Now with $a$ positive the quadratic has a minimum value at $x=\cfrac b{2a}$ and the value must be negative at this point so that $4ac-b^2\lt 0$. You also need $\cfrac b{2a}$ in the relevant range of values for $x$, and if the range is the interval $(p,q)$ you need the values at $p$ and $q$ to be positive.

The question is then about controlling for these conditions whilst keeping $a,b,c$ small.


So let's try it for the interval $(2,3)$

We need $4a-2b+c\gt 0$ and $9a-3b+c\gt 0$ from the conditions at the endpoints.

We also need $2\lt \frac b{2a}\lt 3$ ie $4a\lt b\lt 6a$

The smallest possible value of $a$ is $1$ which would make $b=5$ and we'd need $-6+c\gt 0$ ie $c\gt 6$

Now $4ac-b^2=4c-25$ must be negative and that is impossible for $c\gt 6$

So try $a=2$ with $b=9,10,11$

With $b=9$ we need$-10+c\gt 0$ and $-9+c\gt 0$ ie $c\gt 10$, and $8c-81\lt 0$ which is impossible for $c\gt 10$

With $b=10$ we get $c\gt 12$ and need $8c-100 \lt 0$ which is again impossible.

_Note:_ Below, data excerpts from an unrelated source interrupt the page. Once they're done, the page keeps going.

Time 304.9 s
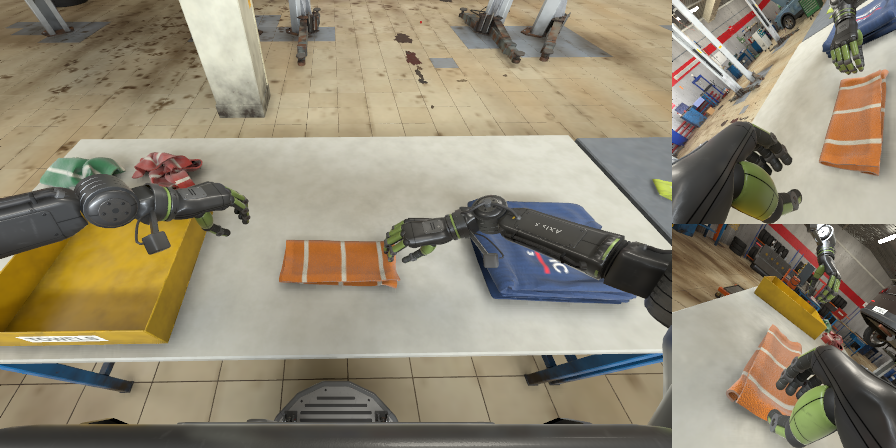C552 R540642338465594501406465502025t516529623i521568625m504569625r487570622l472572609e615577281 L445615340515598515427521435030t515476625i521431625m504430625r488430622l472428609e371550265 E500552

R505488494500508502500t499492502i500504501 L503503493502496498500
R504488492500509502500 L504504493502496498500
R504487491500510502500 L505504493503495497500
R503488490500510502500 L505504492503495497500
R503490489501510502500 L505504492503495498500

But there is more margin here than with $a=1$ or with the asymmetric $b=9$.

Looking to be efficient, let's try for a symmetric solution with $a$ as small as possible and $b=5a$. We can the check other possibilities later.

The edge conditions are then $4a-10a+c\gt 0$ and $9a-15a+c\gt 0$ ie $c\gt 6a$ (or for later $4c\gt 24a$)

Then $4ac-b^2=4ac-25a^2\lt 0$ so that $25a\gt 4c\gt 24a$. So we need $a$ large enough that there is a multiple of $4$ between $24a$ (which is divisible by $4$) and $25a$. The least value of $a$ is $5$ and gives $b=25$ and $c=31$

I will leave you to do the extra checking. It is tedious going through the cases, but perfectly possible to do.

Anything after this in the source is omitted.